Addio al vicesindaco aveva 49 anni

SCHIAVI. Il 6 dicembre avrebbe compiuto 50 anni e il prossimo 22 agosto avrebbe festeggiato l'evento con tutti i coetanei di Schiavi. Non ha fatto in tempo. Schiavi d'Abruzzo e il mondo politico del...
SCHIAVI. Il 6 dicembre avrebbe compiuto 50 anni e il prossimo 22 agosto avrebbe festeggiato l'evento con tutti i coetanei di Schiavi. Non ha fatto in tempo. Schiavi d'Abruzzo e il mondo politico del Vastese sono in lutto per la scomparsa di Ernesto Fiorito, vicesindaco del paese. Fiorito, ha cercato di lottare con tutte le sue forze contro la malattia. «Eravamo convinti che ce l'avesse fatta. Per questo la sua morte ci rattrista tantissimo», ha dichiarato l'ex consigliere regionale amico e compaesano di Fiorito, Paolo Palomba. «La notizia ha rattristato tutti». Il sindaco Luciano Piluso è stato fra i primi ad esprimere il proprio cordoglio alla famiglia. Il cuore di Ernesto Fiorito , fratello del presidente di Confesercenti, Elio Fiorito si è fermato ieri mattina all'ospedale San Pio , dove era ricoverato a causa del repentino aggravamento delle sue condizioni.

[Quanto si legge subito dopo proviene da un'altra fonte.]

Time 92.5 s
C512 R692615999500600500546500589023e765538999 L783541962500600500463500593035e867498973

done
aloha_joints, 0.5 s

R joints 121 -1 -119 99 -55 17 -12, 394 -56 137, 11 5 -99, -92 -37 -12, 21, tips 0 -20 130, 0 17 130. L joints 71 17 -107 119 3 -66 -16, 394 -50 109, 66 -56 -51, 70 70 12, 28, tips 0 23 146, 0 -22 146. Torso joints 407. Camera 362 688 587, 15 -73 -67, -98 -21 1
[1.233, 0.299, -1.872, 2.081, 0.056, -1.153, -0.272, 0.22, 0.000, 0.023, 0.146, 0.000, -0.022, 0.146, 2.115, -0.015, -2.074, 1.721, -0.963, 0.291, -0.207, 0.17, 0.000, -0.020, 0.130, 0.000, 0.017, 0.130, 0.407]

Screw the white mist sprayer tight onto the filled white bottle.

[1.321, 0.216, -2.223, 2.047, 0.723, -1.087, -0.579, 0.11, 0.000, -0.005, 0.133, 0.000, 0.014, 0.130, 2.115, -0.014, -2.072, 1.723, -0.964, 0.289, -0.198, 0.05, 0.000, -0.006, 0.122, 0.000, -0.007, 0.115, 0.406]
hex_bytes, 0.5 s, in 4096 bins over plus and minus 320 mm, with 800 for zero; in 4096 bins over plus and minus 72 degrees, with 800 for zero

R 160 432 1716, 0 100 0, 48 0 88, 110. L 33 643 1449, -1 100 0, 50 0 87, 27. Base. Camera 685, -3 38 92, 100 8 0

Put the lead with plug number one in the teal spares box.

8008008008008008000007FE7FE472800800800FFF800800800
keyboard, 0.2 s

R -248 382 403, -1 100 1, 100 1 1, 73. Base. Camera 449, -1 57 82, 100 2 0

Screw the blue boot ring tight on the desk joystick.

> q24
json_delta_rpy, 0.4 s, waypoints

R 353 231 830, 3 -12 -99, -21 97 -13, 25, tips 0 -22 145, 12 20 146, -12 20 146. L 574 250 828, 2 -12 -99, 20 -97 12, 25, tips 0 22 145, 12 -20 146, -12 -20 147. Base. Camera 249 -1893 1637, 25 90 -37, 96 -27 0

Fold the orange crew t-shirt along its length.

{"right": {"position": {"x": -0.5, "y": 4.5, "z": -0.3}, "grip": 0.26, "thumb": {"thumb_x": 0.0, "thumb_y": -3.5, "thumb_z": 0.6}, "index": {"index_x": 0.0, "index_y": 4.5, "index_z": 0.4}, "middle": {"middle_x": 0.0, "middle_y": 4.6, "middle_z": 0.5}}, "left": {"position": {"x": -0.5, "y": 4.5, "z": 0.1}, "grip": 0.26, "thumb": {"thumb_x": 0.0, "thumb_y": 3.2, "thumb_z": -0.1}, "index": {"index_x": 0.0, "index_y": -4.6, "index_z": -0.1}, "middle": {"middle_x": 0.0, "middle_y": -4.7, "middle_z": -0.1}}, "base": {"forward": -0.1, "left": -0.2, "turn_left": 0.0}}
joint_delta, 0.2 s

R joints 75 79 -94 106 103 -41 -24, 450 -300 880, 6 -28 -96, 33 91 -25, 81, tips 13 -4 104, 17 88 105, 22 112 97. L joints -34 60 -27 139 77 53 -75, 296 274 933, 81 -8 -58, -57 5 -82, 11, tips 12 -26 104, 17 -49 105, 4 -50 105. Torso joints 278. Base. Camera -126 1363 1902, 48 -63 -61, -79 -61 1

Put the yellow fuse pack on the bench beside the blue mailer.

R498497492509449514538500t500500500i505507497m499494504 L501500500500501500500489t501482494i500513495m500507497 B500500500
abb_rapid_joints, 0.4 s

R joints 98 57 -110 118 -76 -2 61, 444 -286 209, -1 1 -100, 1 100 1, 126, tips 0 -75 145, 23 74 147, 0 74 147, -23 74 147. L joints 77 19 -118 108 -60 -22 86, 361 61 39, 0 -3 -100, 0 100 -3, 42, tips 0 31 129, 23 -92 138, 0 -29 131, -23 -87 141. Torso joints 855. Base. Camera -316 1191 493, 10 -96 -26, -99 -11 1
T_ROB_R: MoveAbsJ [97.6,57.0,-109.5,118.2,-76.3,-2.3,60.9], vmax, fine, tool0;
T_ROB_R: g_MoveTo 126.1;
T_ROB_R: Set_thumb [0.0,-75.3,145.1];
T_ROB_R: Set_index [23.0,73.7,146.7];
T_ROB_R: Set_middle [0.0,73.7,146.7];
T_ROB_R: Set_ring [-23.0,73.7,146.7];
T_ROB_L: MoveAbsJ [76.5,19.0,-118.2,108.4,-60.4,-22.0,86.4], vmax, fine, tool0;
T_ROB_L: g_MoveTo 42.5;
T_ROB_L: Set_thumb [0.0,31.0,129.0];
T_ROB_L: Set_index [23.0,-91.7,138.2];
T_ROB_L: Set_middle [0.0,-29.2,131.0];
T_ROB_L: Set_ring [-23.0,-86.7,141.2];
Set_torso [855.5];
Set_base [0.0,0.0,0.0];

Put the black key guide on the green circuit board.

Esponente del centrosinistra, ha ricoperto per due mandati la carica di vicesindaco di Schiavi d'Abruzzo. Profondamente attaccato al suo paese ha lavorato con passione alla realizzazione della biblioteca, ora sede dell'Archeoclub di cui è stato vicepresidente. Il feretro è stato riportato ieri pomeriggio a Schiavi. La camera ardente è stata allestita nella sua casa. Le esequie saranno celebrate oggi pomeriggio nella chiesa di San Maurizio Martire.(p.c.)